La ciudad elegida fue Vigo. No es una ciudad especialmente bella como destino veraniego pero pensaba en un hotel donde a lo lejos pudiera levantarme viendo las Islas Cíes. Ese hotel, con gusto antiguo, estaba situado frente al puerto marítimo donde tantos y tantos gallegos marcharon a las Américas. Pasear por ese casco antiguo un tanto decrépito no consiguió estimular mucho mi ánimo pero al menos había cambiado de aires. Mientras tomaba un café observaba escrupulosamente a todo aquel que pasaba. En aquella terraza se cruzaban niños, abuelos, jóvenes... y todos ellos me incomodaban. Me recordaban mi soledad. “Todos tienen una vida, menos yo”, pensaba para mis adentros. Y era así, no tomar decisiones, evitar sentir afecto y darlo era uno de mis mayores temores en la vida y desde luego consiguió aislarme cada vez más del mundo. En el fondo sentía envidia de todos aquellos que reían y paseaban, ya nunca volvería a ser uno de ellos.

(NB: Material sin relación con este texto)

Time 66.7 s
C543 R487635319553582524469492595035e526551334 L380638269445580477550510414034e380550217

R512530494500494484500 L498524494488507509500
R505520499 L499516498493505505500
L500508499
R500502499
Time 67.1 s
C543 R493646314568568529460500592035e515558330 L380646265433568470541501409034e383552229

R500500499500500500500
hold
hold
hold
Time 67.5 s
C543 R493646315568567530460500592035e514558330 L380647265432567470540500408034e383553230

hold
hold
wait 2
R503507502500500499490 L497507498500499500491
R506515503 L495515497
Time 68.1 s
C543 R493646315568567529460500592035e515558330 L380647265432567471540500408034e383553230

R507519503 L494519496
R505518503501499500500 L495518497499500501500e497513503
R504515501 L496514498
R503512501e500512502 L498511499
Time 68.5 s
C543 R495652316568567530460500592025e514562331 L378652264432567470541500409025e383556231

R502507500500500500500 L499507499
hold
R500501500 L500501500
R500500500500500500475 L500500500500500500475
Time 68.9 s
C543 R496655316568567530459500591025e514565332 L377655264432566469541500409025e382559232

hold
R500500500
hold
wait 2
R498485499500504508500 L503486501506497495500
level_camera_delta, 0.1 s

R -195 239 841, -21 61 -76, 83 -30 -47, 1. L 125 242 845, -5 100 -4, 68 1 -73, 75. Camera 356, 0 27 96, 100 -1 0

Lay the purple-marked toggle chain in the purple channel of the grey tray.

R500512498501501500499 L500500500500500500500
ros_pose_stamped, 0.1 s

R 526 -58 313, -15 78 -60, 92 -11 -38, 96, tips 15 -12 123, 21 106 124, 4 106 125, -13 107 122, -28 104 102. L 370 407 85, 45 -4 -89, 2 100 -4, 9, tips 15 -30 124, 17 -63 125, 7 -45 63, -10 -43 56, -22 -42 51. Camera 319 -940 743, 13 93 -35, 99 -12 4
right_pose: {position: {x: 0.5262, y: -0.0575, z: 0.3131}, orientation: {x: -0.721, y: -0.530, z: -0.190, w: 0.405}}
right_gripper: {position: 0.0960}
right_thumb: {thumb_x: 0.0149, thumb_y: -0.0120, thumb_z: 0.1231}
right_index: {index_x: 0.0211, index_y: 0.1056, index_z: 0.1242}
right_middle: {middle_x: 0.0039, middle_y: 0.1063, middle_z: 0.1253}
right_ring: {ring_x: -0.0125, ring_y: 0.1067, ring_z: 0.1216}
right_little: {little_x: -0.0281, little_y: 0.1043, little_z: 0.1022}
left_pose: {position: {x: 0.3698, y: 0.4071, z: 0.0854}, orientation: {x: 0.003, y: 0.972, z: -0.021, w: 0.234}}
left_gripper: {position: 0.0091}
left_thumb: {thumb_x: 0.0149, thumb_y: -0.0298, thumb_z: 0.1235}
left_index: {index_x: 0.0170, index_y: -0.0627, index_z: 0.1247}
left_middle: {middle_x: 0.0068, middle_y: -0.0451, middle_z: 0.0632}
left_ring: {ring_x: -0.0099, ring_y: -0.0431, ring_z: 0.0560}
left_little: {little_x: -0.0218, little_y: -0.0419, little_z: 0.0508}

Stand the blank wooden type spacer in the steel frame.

Envidia sana-me decía, pero
esa autojustificación no me deparaba ninguna paz. Ahora no, imposible. Ante mí misma no podía fingir; además, me acordé de mis lejanas clases de latín, de un texto en que aparecía una variante de oxímoron: la Contradictio in adjecto. Pues eso, lo de “envidia
sana” no era más que eso, una contradicción en el adjetivo, una lastimosa
contradicción. La envidia nunca podía ser sana, si acaso moderada, por convenir
en que un sentimiento así podía admitir gradación positiva.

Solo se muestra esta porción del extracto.